Authors: Karishma1 (AUTHOR) maths.karishma97@gmail.com, Kumar, Harendra1 (AUTHOR) balyan.kumar@gmail.com
Source: Soft Computing - A Fusion of Foundations, Methodologies & Applications. Apr2025, Vol. 29 Issue 7, p3469-3508. 40p.
Subjects: Computational mathematics, Fast Fourier transforms, Gaussian elimination, Artificial intelligence, Energy consumption, Heterogeneous computing, Metaheuristic algorithms
Abstract: This article addresses the critical challenge of energy-efficient task scheduling in heterogeneous computing systems, which are known for their superior performance and complexity management across diverse applications. The research proposes two novel task scheduling algorithms based on the metaheuristic grey wolf optimization technique to optimize energy consumption while minimizing computational time for parallel applications. In the first algorithm, the primary objective is to mitigate static energy consumption while simultaneously enhancing computational efficiency. This is achieved by grouping the most energy-efficient tasks into clusters. While the second algorithm employs a refined approach to minimize dynamic energy consumption. This involves the utilization of a dynamic voltage and frequency scaling-enabled grey wolf optimization model, meticulously crafted for the allocation of these task clusters onto the most suitable processors. The proposed algorithms are rigorously evaluated using real-world applications, including fast Fourier transform, Gaussian elimination, and randomly generated parallel applications. The experimental findings affirm that the proposed approach consistently improves performance across various metrics, including energy consumption, degree of imbalance, resource utilization, sensitivity analysis and task assignment computation time.
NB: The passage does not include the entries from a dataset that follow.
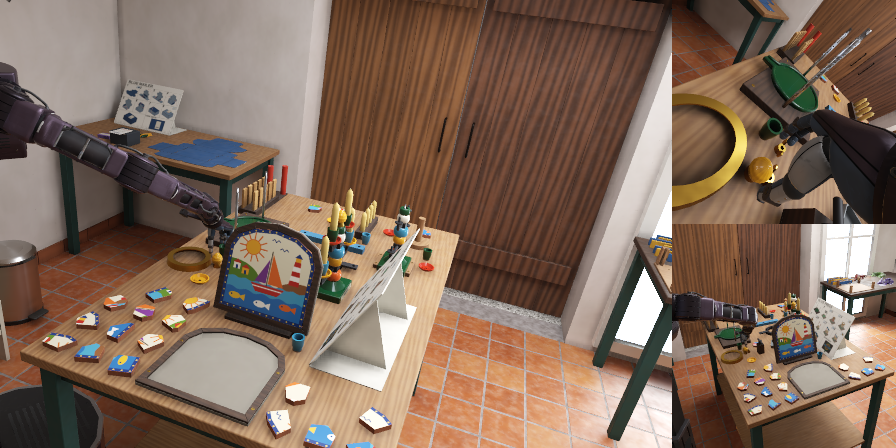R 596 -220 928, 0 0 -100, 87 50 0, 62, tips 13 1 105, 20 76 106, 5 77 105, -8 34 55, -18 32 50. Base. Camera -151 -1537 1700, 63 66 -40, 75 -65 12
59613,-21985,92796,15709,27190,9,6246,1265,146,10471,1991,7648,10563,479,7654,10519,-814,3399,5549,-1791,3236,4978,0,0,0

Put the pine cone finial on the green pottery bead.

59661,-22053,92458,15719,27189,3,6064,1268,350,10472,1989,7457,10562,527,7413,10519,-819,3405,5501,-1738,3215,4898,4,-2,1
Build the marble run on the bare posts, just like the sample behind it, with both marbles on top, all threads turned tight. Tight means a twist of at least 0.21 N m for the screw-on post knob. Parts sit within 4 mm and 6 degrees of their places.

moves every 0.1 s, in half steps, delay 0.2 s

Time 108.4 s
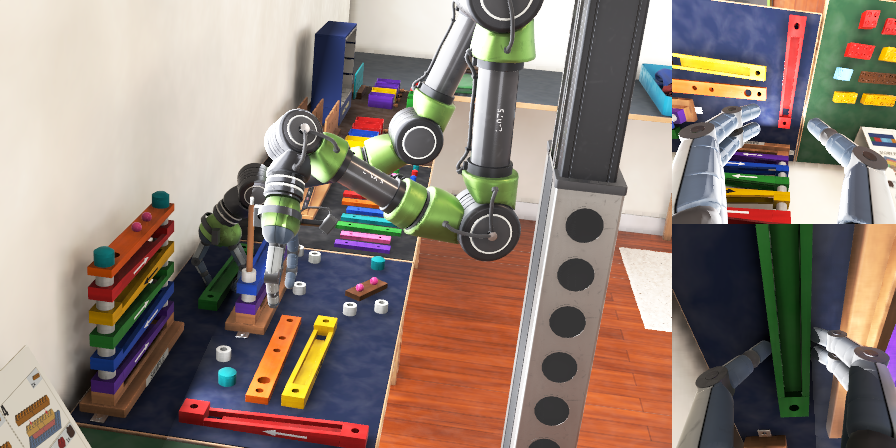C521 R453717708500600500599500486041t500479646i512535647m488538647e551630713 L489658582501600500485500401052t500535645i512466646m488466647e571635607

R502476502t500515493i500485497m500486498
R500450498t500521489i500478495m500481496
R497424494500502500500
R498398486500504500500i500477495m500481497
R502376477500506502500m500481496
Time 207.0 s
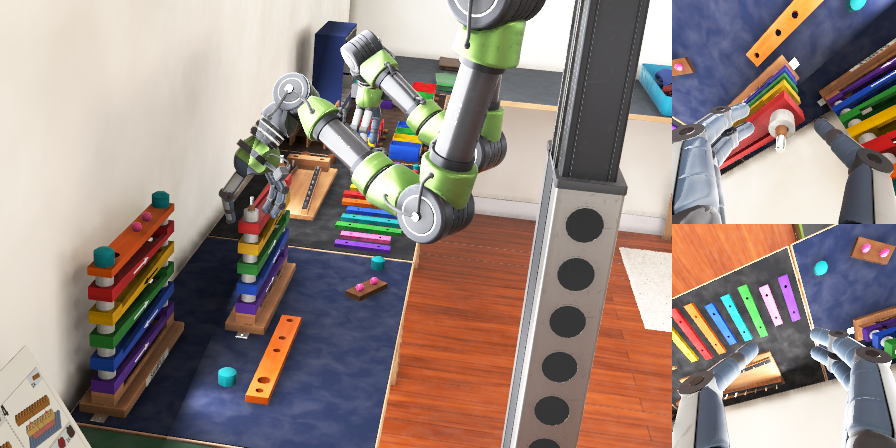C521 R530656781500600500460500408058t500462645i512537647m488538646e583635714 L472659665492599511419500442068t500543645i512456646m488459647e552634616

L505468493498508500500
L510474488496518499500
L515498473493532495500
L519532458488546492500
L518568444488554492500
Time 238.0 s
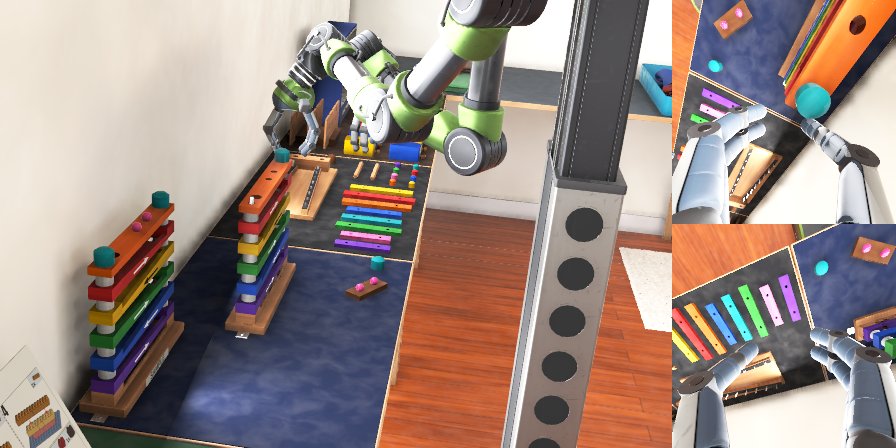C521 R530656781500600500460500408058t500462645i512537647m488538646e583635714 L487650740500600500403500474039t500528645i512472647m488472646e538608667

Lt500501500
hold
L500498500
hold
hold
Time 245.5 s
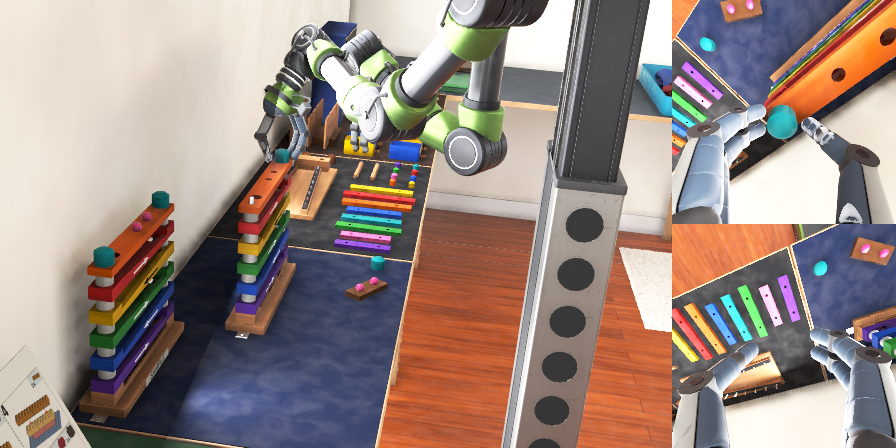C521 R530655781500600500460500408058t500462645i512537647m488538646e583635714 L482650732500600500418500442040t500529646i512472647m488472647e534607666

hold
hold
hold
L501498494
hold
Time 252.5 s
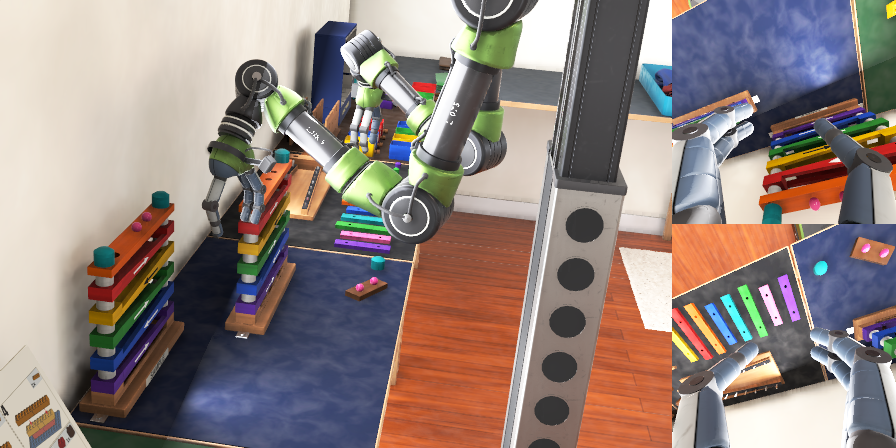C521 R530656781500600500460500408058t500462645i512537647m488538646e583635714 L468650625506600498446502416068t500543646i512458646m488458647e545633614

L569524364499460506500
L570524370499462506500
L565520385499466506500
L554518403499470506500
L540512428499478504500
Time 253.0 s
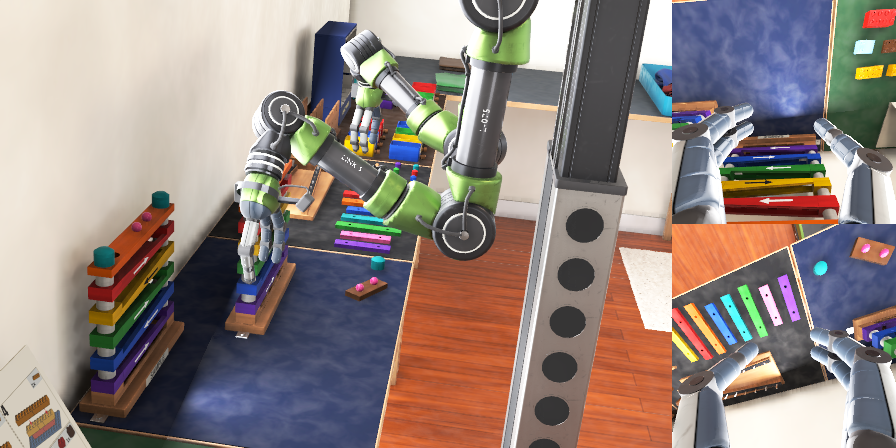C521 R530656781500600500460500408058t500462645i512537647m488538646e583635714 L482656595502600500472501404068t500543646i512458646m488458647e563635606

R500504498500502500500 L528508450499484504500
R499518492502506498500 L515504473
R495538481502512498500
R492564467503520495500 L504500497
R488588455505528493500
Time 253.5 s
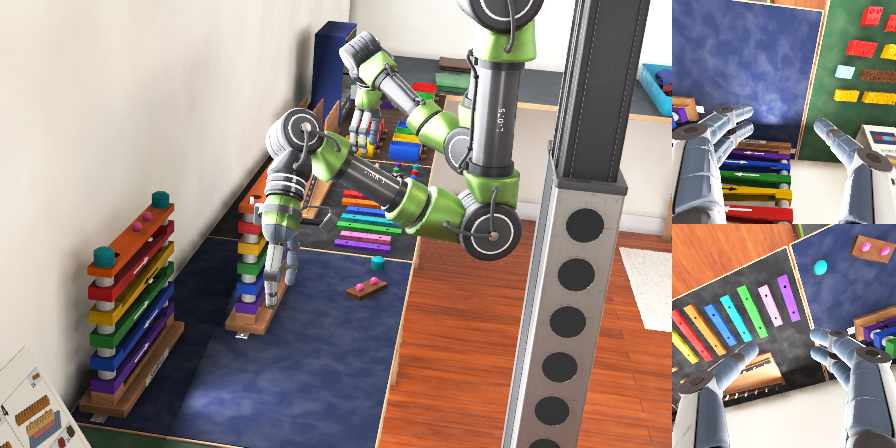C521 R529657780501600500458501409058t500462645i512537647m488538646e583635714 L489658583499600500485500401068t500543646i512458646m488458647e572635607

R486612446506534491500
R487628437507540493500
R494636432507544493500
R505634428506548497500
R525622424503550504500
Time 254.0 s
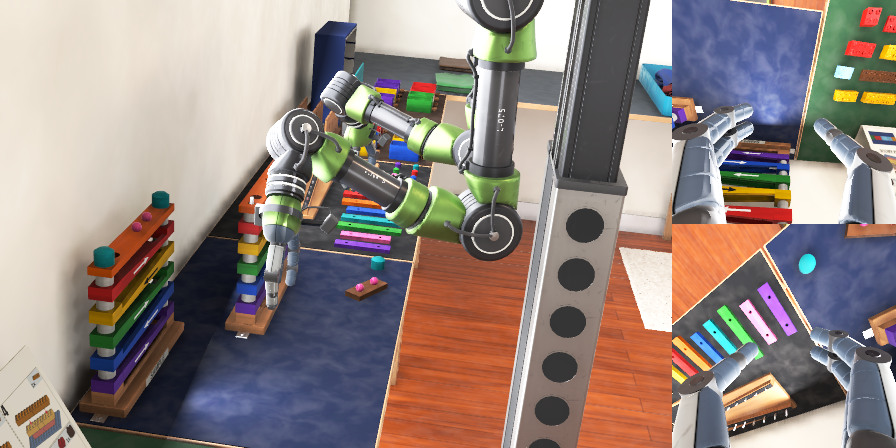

Specifically, it significantly reduces computational time, achieving a reduction of 30–47% for fast Fourier transform applications and 44–48% for Gaussian elimination applications compared to existing algorithms. Additionally, it improves resource utilization, with enhancements ranging from 12.28 to 45.99% when compared to a variety of existing algorithms. To further validate the effectiveness of the proposed approach, it is applied to 10 real-world optimization problems. The performance is benchmarked against three state-of-the-art algorithms from the 'CEC2020 Competition': SASS, sCMAgES, and COLSHADE. This comprehensive evaluation framework provides a robust assessment of the algorithms' efficacy. [ABSTRACT FROM AUTHOR]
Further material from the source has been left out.